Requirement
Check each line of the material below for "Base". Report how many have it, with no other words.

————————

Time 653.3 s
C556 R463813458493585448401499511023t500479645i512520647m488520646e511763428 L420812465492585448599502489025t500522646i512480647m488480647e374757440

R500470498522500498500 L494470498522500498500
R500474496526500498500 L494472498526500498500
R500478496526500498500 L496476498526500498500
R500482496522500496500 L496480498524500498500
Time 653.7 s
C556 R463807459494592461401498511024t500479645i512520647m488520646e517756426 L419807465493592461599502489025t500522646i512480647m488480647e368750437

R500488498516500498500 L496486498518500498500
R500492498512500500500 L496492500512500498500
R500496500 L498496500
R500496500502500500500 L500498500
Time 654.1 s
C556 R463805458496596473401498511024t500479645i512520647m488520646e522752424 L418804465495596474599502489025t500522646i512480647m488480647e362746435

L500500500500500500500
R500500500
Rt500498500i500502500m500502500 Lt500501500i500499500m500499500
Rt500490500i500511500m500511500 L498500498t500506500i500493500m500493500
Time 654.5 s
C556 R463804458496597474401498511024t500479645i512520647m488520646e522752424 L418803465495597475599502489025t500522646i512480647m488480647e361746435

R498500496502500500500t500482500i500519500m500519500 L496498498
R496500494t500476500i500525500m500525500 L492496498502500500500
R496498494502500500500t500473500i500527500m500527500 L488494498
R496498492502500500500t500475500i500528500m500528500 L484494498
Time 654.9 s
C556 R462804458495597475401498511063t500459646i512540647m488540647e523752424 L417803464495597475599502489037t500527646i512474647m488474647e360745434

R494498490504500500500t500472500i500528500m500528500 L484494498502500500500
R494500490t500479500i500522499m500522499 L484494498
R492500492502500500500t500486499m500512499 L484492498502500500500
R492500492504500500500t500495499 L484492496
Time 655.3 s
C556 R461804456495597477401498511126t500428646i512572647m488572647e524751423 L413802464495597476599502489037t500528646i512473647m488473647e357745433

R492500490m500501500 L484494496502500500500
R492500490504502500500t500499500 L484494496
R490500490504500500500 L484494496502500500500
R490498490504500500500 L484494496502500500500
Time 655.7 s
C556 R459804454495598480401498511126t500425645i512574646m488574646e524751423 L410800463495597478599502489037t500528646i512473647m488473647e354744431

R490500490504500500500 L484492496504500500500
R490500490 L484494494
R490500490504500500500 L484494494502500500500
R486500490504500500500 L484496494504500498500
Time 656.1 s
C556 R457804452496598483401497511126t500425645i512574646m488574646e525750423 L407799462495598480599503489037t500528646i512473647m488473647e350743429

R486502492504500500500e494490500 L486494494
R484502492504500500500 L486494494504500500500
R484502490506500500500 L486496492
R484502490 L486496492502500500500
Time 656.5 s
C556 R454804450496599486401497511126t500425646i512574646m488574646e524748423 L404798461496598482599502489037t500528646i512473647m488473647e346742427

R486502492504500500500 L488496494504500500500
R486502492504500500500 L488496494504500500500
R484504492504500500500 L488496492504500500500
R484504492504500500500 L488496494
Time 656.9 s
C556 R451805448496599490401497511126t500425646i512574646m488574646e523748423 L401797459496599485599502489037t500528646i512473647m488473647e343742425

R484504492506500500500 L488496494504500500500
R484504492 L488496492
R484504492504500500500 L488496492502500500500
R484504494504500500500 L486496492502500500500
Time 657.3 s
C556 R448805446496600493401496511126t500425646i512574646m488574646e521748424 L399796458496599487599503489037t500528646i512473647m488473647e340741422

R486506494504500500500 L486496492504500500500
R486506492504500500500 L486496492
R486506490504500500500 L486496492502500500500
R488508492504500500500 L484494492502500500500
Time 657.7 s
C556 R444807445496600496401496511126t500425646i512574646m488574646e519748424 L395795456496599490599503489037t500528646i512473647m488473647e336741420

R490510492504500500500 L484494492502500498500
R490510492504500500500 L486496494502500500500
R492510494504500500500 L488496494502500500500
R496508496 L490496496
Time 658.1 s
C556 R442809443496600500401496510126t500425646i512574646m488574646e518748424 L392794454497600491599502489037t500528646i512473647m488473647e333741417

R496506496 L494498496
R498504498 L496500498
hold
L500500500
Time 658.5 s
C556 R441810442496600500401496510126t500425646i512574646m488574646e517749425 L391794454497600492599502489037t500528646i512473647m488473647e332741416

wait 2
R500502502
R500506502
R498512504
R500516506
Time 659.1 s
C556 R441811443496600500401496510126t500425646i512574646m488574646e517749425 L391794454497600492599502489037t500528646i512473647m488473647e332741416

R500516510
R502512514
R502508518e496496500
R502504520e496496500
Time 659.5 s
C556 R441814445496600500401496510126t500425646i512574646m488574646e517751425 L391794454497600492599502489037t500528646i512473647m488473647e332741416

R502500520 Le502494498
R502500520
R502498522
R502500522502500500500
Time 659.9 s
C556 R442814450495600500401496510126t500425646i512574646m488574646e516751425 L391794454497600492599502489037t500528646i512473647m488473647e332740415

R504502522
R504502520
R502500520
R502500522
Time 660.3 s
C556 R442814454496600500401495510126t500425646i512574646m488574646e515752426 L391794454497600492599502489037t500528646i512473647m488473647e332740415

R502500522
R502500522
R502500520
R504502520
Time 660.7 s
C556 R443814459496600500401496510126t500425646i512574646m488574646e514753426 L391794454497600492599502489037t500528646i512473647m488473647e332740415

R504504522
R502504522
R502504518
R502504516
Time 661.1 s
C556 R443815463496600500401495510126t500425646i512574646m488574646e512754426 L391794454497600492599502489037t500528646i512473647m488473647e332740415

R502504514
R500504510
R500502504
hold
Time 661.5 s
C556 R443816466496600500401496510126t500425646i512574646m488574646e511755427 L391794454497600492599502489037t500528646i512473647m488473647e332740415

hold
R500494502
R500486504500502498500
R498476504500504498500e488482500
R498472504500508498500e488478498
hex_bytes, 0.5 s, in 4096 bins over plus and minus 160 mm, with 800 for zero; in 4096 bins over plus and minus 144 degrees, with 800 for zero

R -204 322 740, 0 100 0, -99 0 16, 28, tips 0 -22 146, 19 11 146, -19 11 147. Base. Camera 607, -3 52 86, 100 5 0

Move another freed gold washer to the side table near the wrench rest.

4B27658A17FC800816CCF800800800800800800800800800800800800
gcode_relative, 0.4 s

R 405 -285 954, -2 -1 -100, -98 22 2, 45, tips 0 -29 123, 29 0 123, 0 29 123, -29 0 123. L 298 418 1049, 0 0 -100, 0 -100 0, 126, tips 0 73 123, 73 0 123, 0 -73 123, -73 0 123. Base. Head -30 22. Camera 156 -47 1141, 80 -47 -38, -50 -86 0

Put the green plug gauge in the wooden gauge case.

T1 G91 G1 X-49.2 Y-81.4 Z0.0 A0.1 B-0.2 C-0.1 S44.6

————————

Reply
2